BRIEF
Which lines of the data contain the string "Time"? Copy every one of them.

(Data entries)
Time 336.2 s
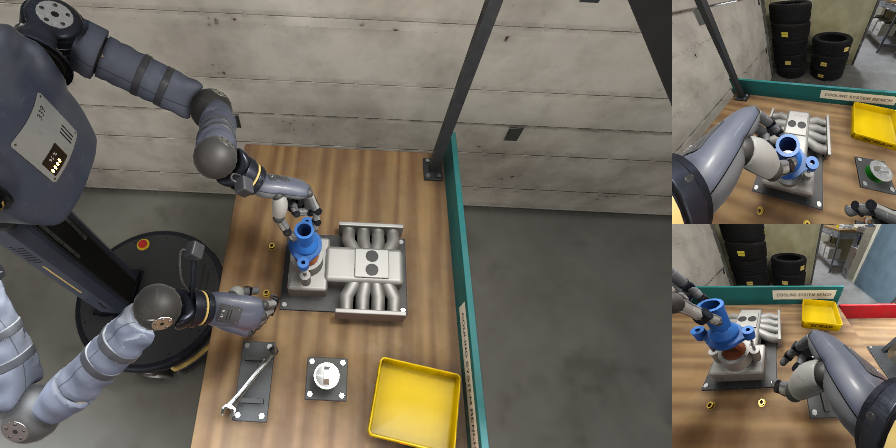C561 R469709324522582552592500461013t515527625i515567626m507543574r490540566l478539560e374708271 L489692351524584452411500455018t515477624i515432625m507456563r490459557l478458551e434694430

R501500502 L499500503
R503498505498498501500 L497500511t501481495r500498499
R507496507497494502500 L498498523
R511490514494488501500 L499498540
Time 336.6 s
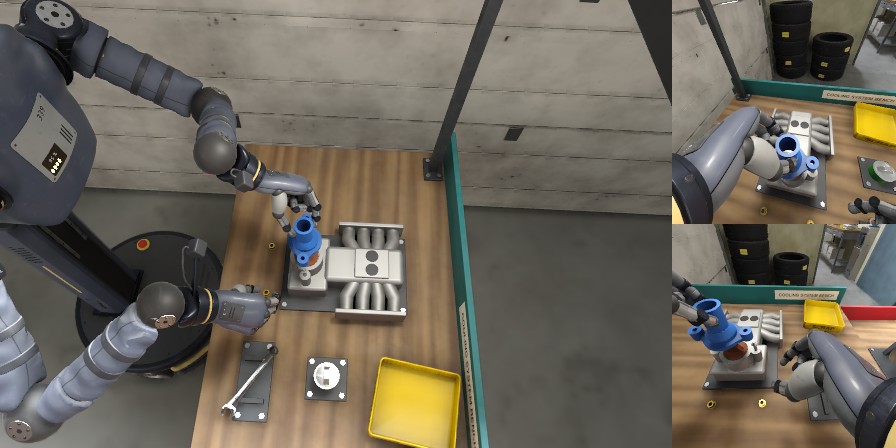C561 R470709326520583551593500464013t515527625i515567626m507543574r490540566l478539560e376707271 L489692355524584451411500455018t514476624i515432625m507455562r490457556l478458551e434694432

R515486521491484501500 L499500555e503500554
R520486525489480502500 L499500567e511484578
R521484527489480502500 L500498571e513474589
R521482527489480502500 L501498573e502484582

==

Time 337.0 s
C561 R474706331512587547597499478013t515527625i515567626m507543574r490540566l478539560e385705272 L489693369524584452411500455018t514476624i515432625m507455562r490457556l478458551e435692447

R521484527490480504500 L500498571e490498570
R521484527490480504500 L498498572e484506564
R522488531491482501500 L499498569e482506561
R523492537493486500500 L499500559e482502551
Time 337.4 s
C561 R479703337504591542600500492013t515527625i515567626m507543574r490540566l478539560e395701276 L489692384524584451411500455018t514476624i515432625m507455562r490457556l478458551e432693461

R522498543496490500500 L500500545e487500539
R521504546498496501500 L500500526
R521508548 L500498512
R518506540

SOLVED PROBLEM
Time 336.2 s
Time 336.6 s
Time 337.0 s
Time 337.4 s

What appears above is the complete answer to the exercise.